عنوان مقاله [English]
Introduction Recently, genomic research in livestock is focused on genomic variation and its effect on phenotypic performance in economic traits. Copy number variation (CNV) is one of these variations in genome including insertion, deletion and duplication of 1 kb to 1 Mb segment with more than 90% similarity. CNVs can change gene structure and dosage, can regulate gene expression and function and (1, 4). In mammals, it is important source of variability in genomes and it contains 0.4-25% of whole genome variation. Some researches carried out in livestock have been demonstrated that CNV affecting genes or gene regions are associated with several phenotypic traits. For example, CNV in intron 1 of the SOX5 gene causes the pea-comb phenotype in chicken. CNV affects also the Agouti locus in sheep and goats and contributes to the variability of coat color in these two species. The late feathering locus in this avian species includes a partial duplication of the PRLR and SPEF2 genes and Dominant white locus in pigs includes alleles determined by duplications of the KIT gene (2, 5, 6). In spite of, many researches carried out in human represent association between CNV with both complex genetic diseases and traits; however, far too little attention has been paid to CNV in farm animal. This paper will focused on detecting of CNV in sheep genome.
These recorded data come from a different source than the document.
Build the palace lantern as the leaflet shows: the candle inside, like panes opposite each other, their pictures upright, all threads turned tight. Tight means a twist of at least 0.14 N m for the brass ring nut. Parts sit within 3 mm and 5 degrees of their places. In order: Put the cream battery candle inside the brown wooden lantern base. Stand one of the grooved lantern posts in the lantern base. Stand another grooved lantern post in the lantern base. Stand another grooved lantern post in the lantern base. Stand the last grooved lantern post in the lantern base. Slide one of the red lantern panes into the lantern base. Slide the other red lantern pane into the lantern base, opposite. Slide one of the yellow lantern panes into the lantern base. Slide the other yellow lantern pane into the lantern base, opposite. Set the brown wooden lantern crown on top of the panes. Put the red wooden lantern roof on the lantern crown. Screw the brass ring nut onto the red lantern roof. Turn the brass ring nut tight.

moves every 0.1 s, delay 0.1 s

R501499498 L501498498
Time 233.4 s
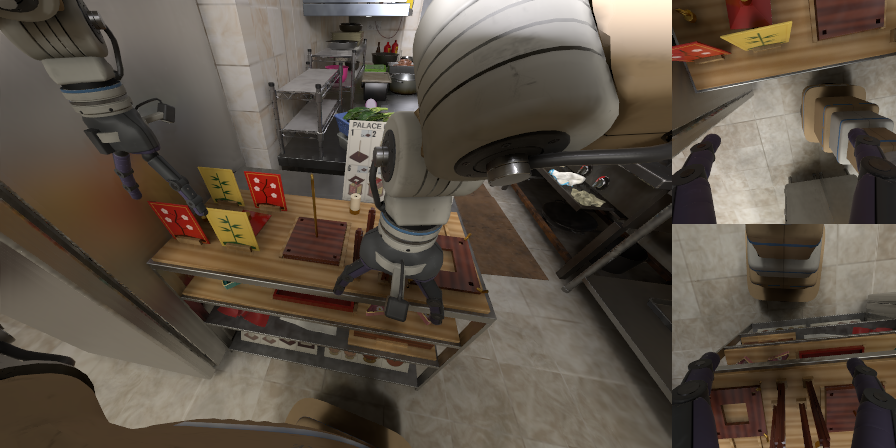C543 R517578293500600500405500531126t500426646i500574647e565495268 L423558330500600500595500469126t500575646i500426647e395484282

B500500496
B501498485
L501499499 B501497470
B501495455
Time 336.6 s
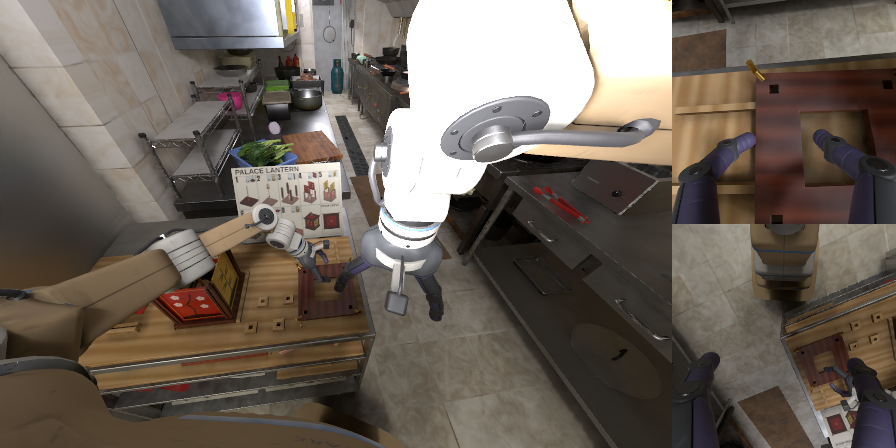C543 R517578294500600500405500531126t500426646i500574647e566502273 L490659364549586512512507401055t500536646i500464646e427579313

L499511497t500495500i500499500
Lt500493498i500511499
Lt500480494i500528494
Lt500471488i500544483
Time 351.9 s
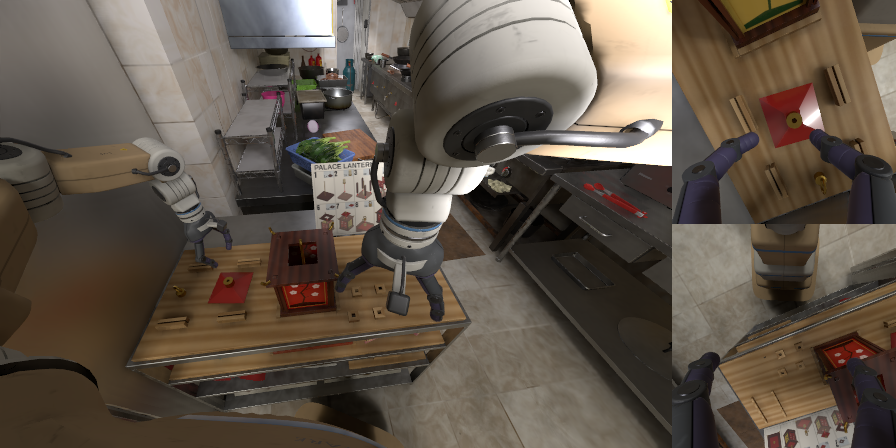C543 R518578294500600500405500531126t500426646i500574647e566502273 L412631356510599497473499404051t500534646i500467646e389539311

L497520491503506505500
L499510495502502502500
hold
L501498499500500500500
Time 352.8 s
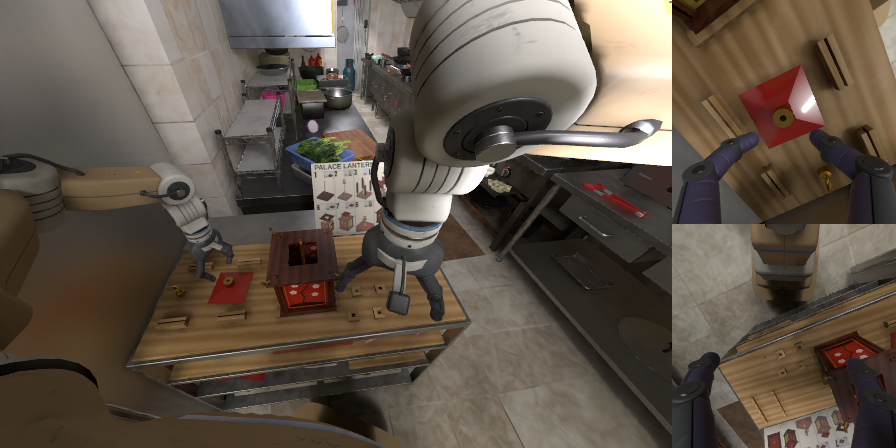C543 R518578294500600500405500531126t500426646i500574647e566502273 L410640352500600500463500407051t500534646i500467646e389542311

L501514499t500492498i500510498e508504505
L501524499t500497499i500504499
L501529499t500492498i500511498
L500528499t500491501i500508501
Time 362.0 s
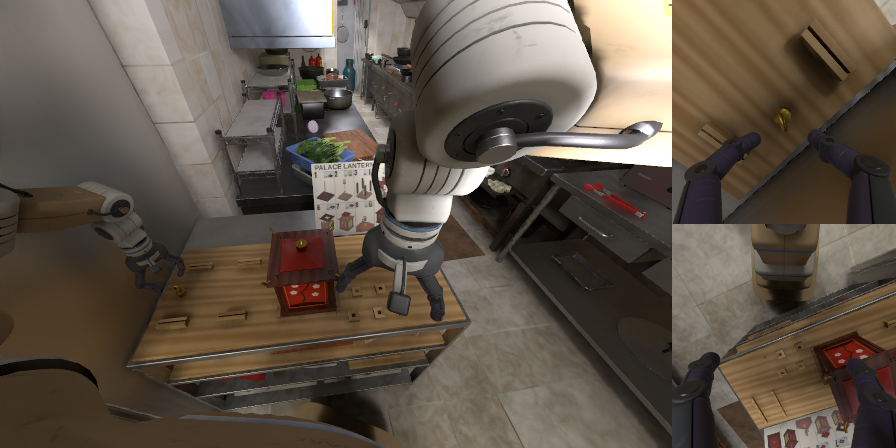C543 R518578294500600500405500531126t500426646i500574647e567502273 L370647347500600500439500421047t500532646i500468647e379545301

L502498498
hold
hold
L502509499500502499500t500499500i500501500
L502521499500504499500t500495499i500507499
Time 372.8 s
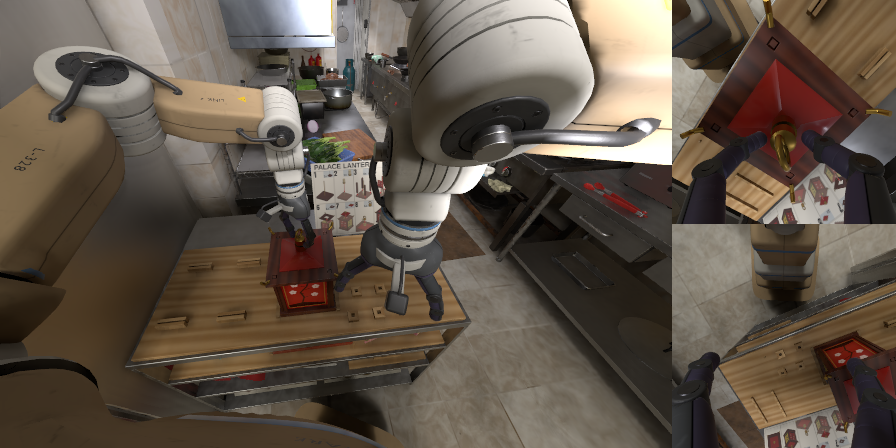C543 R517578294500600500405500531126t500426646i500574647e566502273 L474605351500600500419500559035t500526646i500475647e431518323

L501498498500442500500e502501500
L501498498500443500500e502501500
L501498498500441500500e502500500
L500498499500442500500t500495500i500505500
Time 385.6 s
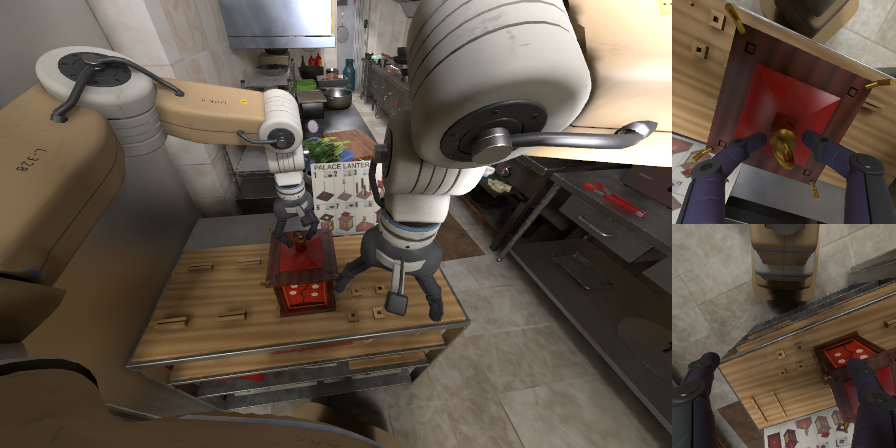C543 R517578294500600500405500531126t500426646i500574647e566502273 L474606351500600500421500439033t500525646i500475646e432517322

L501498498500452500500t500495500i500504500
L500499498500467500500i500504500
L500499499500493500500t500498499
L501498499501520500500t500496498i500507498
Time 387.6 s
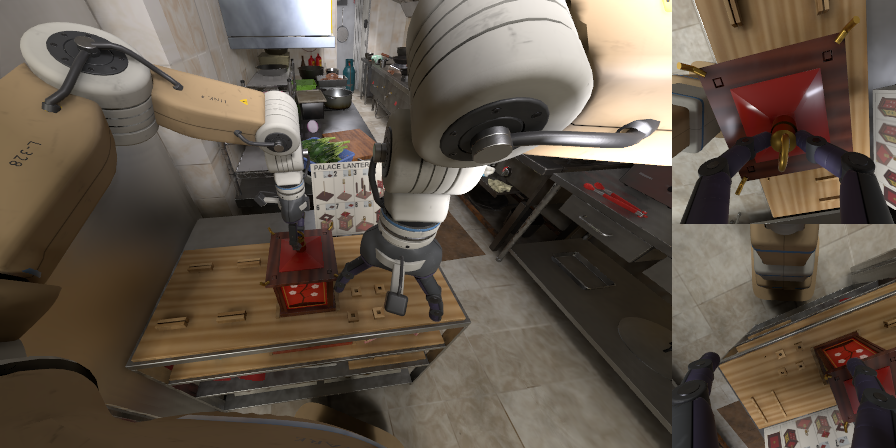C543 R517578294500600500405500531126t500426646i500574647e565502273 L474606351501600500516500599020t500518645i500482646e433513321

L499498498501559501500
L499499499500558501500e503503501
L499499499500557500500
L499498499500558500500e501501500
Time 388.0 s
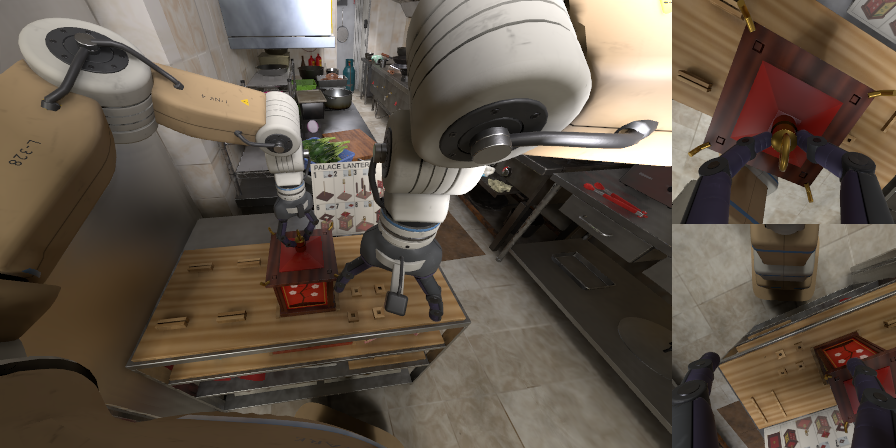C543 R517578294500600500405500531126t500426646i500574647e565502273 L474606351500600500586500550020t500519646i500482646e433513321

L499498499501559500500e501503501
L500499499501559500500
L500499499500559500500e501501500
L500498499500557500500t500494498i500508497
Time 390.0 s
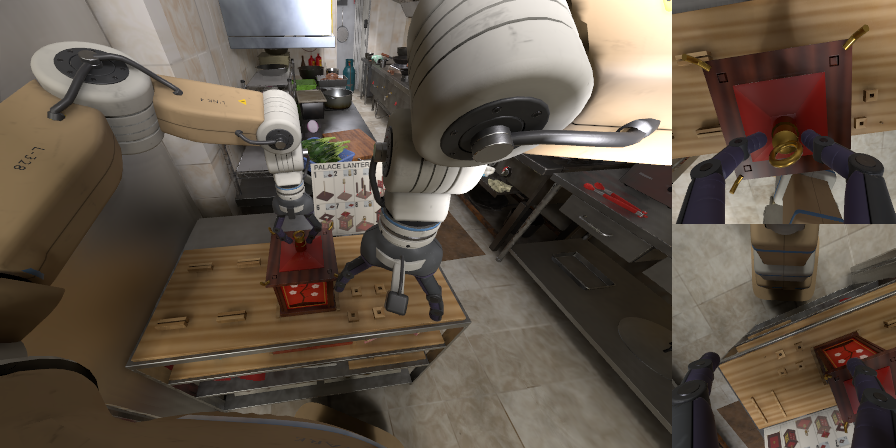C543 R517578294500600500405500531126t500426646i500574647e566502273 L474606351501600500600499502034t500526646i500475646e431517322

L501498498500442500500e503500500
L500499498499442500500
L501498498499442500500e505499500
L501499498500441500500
Materials and method The sheep genomic DNA was extracted from blood of 360 Italian ewes using DNA Purification kit (Promega Corporation, Madison, WI). Markers were genotyped by Illumina ovineSNP50 BeadChip according to instructions. It is containing 54,241 markers that uniformly span the entire ovine genome (Illumina, Inc., USA). After completion of the assay, the BeadChips were scanned with a two-color, confocal Bead Array reader. Scanned image intensities were loaded directly into Illumina’s BeadStudio 1.2 software. When normalization was completed, the clustering process was performed to assess cluster position for each marker and to determine individual genotypes. LRR and BAF of sample were reported. The PFB file was calculated based on the BAF of each marker in these populations. The sheep GC model file was generated by calculating the GC content of the1 Mb genomic region surrounding each marker (500 Kb each side). CNVs were inferred using a PennCNV (http: //www.openbioinformatics. org/penncnv/). Penn CNV quality filters were applied after CNV detection. High quality samples with a standard deviation (SD) of LRR < 0.30 and with the default set: BAF drift as 0.01 and waviness factor value between − 0.05 and 0.05, were used respectively. In addition, the program argument: the “lastchr 26” in the “detect” argument were used for specific CNVs. CNVRs were determined by aggregating overlapping CNVs identified in different animals. The UCSC table browser tool was used to identify the gene content located within or partially overlapping with the CNVRs and DAVID Bioinformatics Resources (http://david.abcc.ncif crf.gov) was used for further GO functional analysis, including Gene Ontology.
Results and Discussion After all filtration 184 samples were remained. All CNVs and CNVRs found in one sample were omitted from further analysis. Finally 904 CNVs (599 losses, 111 gains and 194 losses/gains) were detected. The average number of CNVs per sample was 4.91, with an average length and median size of 170 kb and 123.9 kb, respectively. 60% of all CNVs had length between 100 kb to 500 kb. This result was similar to other research (2, and 3). After all CNVs were aggregated for the CNV region (CNVR), 88 CNVRs were identified that 55 event were found just in one sample and were omitted. The average and median size of CNVR were 178.61 kb and 135.25 kb. The profile of CNVRs location on Ovis_aris_3.0 genome were shown distribution of CNVRs was not randomly. The highest percentages covering of CNVRs located on chromosomes 16, 24, 25 and 26 (0.8%, 0.9%, 0.8% and 2%, respectively). It’s similar to result of Liu et al (21). Gene ontology (GO) analysis can provide insight into the functional enrichment of CNVs. For this reason, we ran GO analysis using DAVID http://david.abcc.ncifcrf.gov. Two CNVRs (chr12:481088-180295, chr16: 385305-156698) entirely encompassing MYOG RefSeq gene and Mi103 respectively. The gene content of the 25 CNVR s, we used a BLASTN search for homologous human and cattle sequences using the UCSC table browser tool. There were 110 RefSeq homologous human genes located within or partially overlapping with 16 CNVRs and similarly, there were 40 RefSeq homologous cattle genes located within or partially overlapping with 10 CNVRs.
Conclusion Comparing CNVs and CNVRs identified in sheep genome with CNVRs reported in cattle showed demonstrated low level of similarity, so this genomic variation had great potential detection and using in breeding scheme in sheep industry.